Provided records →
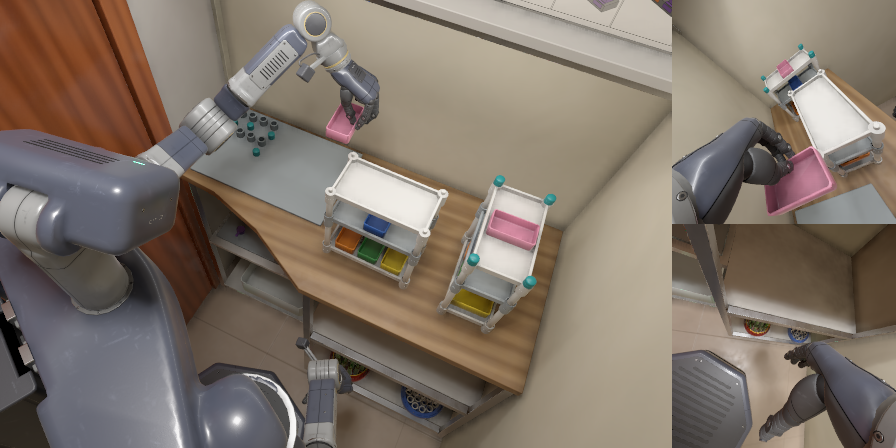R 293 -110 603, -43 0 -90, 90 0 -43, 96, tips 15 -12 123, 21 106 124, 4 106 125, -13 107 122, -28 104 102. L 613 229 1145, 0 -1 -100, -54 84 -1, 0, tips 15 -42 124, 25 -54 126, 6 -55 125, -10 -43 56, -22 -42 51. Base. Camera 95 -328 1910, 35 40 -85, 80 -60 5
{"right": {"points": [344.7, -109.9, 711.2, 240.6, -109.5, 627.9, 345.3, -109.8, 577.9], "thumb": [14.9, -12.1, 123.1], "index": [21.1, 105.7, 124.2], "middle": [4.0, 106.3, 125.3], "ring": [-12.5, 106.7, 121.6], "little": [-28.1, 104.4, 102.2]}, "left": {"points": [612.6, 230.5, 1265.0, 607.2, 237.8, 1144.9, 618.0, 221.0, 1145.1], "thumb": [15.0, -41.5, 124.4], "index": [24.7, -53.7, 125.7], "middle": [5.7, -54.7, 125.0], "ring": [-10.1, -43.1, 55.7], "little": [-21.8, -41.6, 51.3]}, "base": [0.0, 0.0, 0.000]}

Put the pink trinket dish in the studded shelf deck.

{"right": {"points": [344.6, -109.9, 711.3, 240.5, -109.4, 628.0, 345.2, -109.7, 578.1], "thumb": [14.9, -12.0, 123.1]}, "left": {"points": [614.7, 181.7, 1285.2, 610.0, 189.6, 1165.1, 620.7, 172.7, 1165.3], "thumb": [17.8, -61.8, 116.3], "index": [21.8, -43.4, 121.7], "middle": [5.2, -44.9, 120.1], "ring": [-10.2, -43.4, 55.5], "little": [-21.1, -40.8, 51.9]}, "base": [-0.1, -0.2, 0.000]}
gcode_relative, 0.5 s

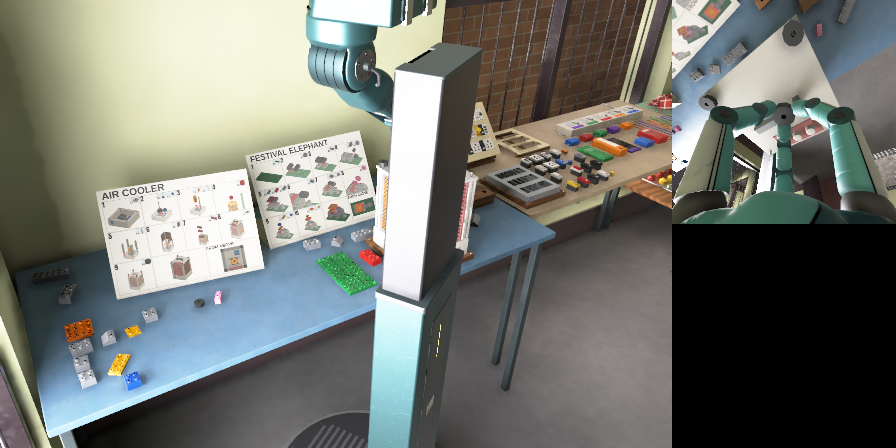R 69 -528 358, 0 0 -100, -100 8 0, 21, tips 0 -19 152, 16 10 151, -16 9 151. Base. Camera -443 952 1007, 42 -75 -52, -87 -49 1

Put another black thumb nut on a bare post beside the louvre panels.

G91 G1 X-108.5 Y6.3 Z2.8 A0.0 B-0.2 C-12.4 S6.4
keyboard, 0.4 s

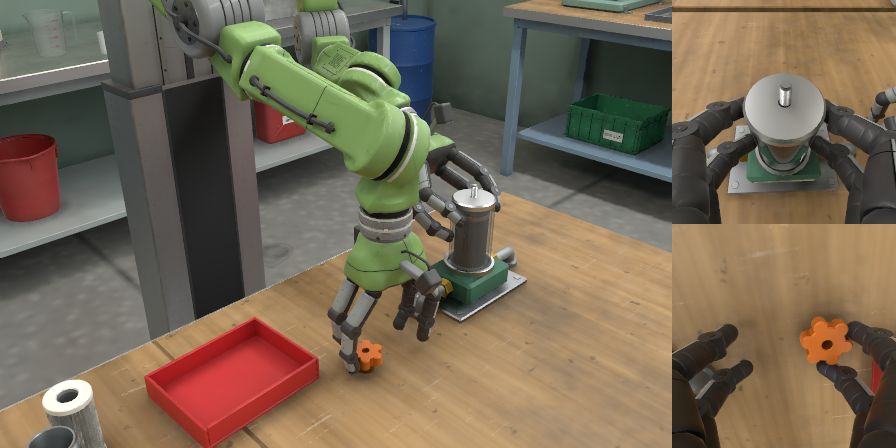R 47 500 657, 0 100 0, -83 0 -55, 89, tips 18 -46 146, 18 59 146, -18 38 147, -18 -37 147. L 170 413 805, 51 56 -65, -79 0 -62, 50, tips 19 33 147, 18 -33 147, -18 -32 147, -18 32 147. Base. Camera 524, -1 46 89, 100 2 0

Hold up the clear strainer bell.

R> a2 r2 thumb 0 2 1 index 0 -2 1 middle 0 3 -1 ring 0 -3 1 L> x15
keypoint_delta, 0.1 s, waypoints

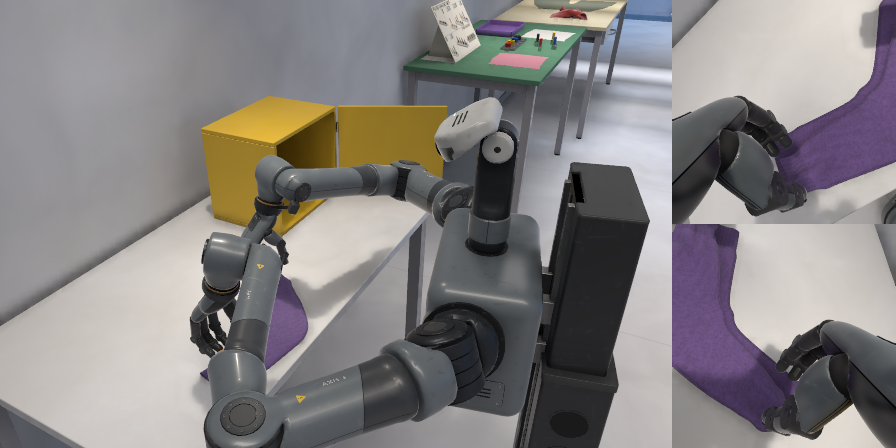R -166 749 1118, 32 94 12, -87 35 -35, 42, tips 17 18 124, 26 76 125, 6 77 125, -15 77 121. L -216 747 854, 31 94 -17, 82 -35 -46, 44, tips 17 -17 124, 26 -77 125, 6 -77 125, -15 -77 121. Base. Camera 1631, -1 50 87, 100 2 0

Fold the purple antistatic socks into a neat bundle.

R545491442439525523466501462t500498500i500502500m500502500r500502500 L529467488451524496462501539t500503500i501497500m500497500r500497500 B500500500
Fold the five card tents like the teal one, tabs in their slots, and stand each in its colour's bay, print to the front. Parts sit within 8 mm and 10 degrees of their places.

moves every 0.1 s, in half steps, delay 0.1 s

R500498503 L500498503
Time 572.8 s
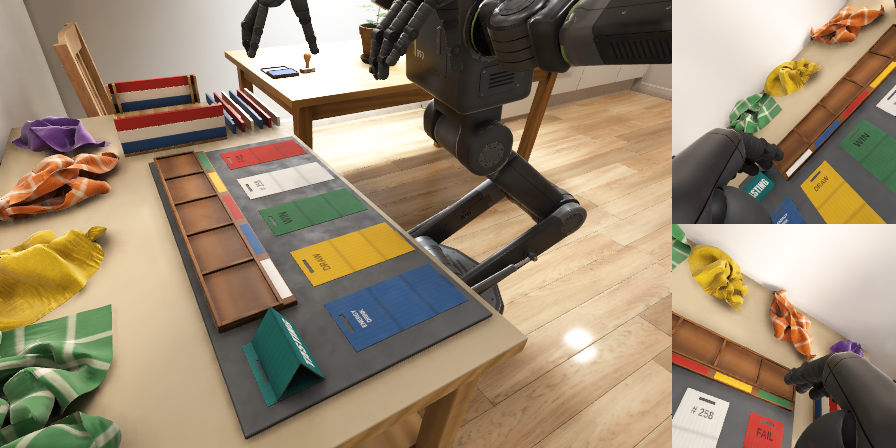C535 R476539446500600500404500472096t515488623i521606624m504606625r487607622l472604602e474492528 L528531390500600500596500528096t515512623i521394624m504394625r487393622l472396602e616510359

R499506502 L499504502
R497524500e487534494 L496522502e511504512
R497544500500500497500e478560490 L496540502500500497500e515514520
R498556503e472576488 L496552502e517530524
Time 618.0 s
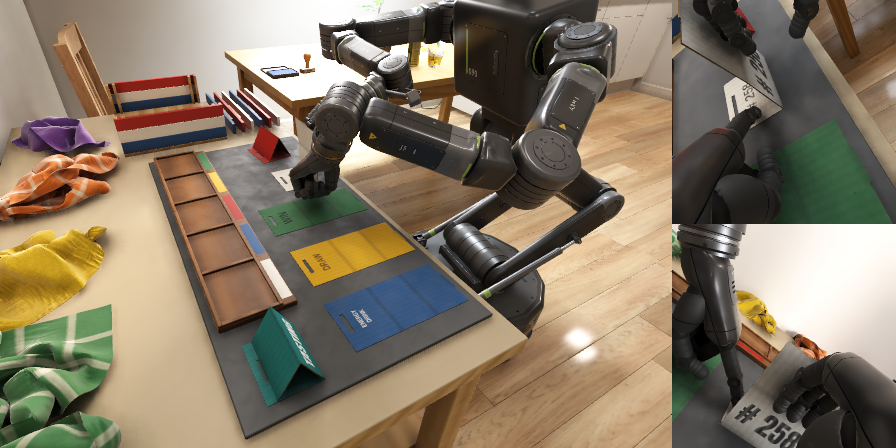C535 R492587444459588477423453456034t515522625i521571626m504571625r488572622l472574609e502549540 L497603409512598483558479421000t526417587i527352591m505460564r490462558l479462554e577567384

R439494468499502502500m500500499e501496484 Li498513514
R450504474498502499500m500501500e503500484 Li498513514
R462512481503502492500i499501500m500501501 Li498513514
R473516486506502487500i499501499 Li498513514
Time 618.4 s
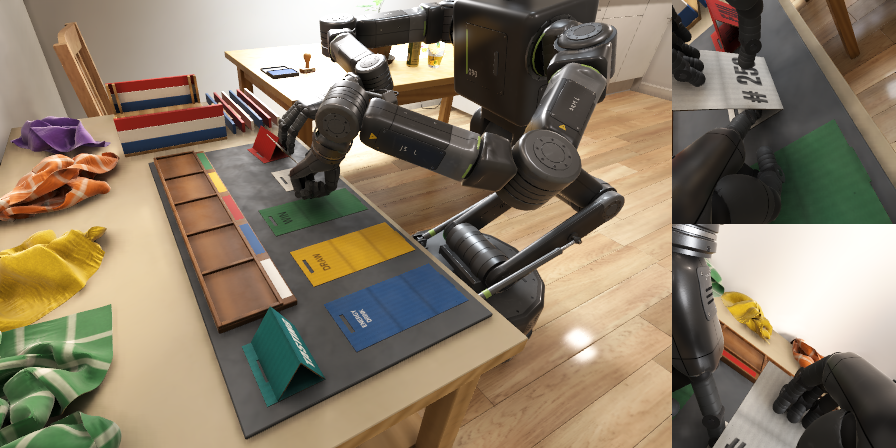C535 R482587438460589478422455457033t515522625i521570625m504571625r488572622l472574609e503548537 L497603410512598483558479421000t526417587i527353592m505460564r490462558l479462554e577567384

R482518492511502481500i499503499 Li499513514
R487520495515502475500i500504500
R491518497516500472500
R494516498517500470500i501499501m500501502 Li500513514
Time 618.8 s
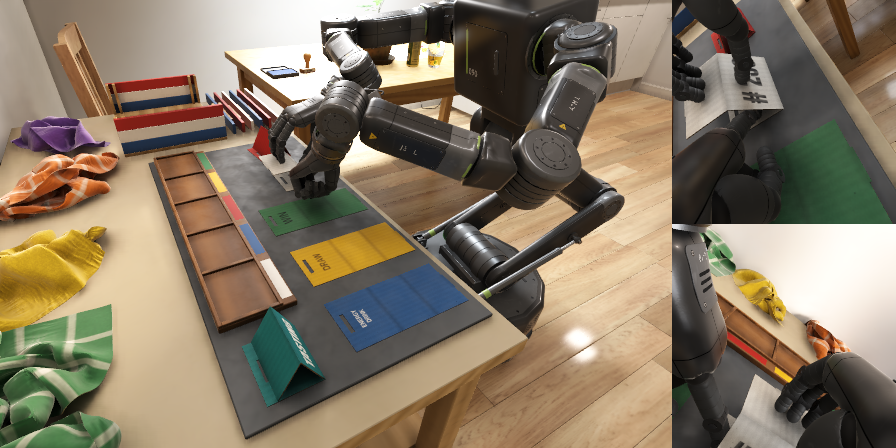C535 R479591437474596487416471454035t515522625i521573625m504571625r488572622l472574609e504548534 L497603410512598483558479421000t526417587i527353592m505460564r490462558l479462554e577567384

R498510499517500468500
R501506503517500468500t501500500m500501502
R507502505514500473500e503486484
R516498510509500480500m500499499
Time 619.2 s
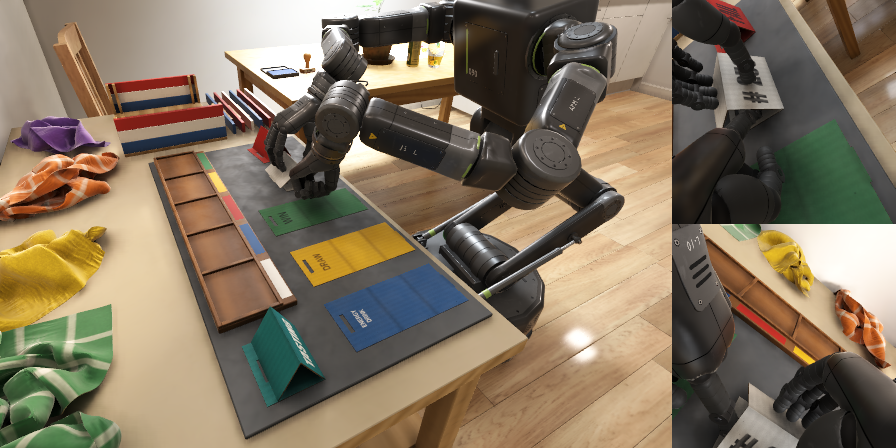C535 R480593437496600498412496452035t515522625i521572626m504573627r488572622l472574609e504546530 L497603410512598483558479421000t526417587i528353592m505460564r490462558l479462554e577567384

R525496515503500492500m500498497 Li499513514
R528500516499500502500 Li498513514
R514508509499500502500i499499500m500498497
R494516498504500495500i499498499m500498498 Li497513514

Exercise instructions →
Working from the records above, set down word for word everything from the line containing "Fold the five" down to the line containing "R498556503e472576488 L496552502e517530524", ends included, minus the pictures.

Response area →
Fold the five card tents like the teal one, tabs in their slots, and stand each in its colour's bay, print to the front. Parts sit within 8 mm and 10 degrees of their places.

moves every 0.1 s, in half steps, delay 0.1 s

R500498503 L500498503
Time 572.8 s
C535 R476539446500600500404500472096t515488623i521606624m504606625r487607622l472604602e474492528 L528531390500600500596500528096t515512623i521394624m504394625r487393622l472396602e616510359

R499506502 L499504502
R497524500e487534494 L496522502e511504512
R497544500500500497500e478560490 L496540502500500497500e515514520
R498556503e472576488 L496552502e517530524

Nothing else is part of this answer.